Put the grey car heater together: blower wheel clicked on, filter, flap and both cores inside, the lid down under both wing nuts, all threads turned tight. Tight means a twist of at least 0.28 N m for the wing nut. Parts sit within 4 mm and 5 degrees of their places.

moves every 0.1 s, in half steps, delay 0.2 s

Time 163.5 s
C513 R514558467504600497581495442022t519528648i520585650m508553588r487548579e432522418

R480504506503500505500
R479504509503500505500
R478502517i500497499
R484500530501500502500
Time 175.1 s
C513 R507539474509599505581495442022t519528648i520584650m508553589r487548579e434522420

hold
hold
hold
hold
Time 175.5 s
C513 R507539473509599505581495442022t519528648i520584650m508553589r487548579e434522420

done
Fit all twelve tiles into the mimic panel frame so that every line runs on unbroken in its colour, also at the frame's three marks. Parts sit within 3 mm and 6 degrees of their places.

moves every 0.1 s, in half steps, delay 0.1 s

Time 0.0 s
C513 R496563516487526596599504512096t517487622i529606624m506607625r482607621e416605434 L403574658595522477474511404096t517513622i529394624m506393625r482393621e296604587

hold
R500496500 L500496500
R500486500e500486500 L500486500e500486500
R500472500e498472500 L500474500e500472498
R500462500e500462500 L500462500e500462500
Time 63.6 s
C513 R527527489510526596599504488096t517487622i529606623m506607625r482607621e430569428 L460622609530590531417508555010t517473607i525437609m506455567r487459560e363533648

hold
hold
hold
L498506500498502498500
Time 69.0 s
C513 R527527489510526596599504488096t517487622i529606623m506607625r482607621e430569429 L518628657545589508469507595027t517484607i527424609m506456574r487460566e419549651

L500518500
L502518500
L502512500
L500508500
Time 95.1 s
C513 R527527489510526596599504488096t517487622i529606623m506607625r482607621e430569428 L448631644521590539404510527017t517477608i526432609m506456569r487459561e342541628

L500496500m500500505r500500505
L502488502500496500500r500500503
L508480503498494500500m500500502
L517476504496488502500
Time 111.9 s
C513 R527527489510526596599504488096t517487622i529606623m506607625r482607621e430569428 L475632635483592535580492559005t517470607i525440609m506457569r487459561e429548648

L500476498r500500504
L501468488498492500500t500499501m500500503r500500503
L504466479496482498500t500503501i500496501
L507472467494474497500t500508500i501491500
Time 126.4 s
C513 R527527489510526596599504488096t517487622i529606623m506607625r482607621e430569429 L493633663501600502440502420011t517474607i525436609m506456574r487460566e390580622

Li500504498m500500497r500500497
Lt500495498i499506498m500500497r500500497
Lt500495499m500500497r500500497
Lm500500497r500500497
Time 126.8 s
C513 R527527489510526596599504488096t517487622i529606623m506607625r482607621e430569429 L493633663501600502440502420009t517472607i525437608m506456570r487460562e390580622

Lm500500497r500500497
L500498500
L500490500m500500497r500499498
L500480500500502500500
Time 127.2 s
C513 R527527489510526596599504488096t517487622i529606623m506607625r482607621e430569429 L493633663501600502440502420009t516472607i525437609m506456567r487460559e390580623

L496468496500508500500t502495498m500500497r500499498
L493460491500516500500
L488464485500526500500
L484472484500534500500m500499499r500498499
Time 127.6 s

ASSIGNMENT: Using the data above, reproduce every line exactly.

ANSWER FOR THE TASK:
Put the grey car heater together: blower wheel clicked on, filter, flap and both cores inside, the lid down under both wing nuts, all threads turned tight. Tight means a twist of at least 0.28 N m for the wing nut. Parts sit within 4 mm and 5 degrees of their places.

moves every 0.1 s, in half steps, delay 0.2 s

Time 163.5 s
C513 R514558467504600497581495442022t519528648i520585650m508553588r487548579e432522418

R480504506503500505500
R479504509503500505500
R478502517i500497499
R484500530501500502500
Time 175.1 s
C513 R507539474509599505581495442022t519528648i520584650m508553589r487548579e434522420

hold
hold
hold
hold
Time 175.5 s
C513 R507539473509599505581495442022t519528648i520584650m508553589r487548579e434522420

done
Fit all twelve tiles into the mimic panel frame so that every line runs on unbroken in its colour, also at the frame's three marks. Parts sit within 3 mm and 6 degrees of their places.

moves every 0.1 s, in half steps, delay 0.1 s

Time 0.0 s
C513 R496563516487526596599504512096t517487622i529606624m506607625r482607621e416605434 L403574658595522477474511404096t517513622i529394624m506393625r482393621e296604587

hold
R500496500 L500496500
R500486500e500486500 L500486500e500486500
R500472500e498472500 L500474500e500472498
R500462500e500462500 L500462500e500462500
Time 63.6 s
C513 R527527489510526596599504488096t517487622i529606623m506607625r482607621e430569428 L460622609530590531417508555010t517473607i525437609m506455567r487459560e363533648

hold
hold
hold
L498506500498502498500
Time 69.0 s
C513 R527527489510526596599504488096t517487622i529606623m506607625r482607621e430569429 L518628657545589508469507595027t517484607i527424609m506456574r487460566e419549651

L500518500
L502518500
L502512500
L500508500
Time 95.1 s
C513 R527527489510526596599504488096t517487622i529606623m506607625r482607621e430569428 L448631644521590539404510527017t517477608i526432609m506456569r487459561e342541628

L500496500m500500505r500500505
L502488502500496500500r500500503
L508480503498494500500m500500502
L517476504496488502500
Time 111.9 s
C513 R527527489510526596599504488096t517487622i529606623m506607625r482607621e430569428 L475632635483592535580492559005t517470607i525440609m506457569r487459561e429548648

L500476498r500500504
L501468488498492500500t500499501m500500503r500500503
L504466479496482498500t500503501i500496501
L507472467494474497500t500508500i501491500
Time 126.4 s
C513 R527527489510526596599504488096t517487622i529606623m506607625r482607621e430569429 L493633663501600502440502420011t517474607i525436609m506456574r487460566e390580622

Li500504498m500500497r500500497
Lt500495498i499506498m500500497r500500497
Lt500495499m500500497r500500497
Lm500500497r500500497
Time 126.8 s
C513 R527527489510526596599504488096t517487622i529606623m506607625r482607621e430569429 L493633663501600502440502420009t517472607i525437608m506456570r487460562e390580622

Lm500500497r500500497
L500498500
L500490500m500500497r500499498
L500480500500502500500
Time 127.2 s
C513 R527527489510526596599504488096t517487622i529606623m506607625r482607621e430569429 L493633663501600502440502420009t516472607i525437609m506456567r487460559e390580623

L496468496500508500500t502495498m500500497r500499498
L493460491500516500500
L488464485500526500500
L484472484500534500500m500499499r500498499
Time 127.6 s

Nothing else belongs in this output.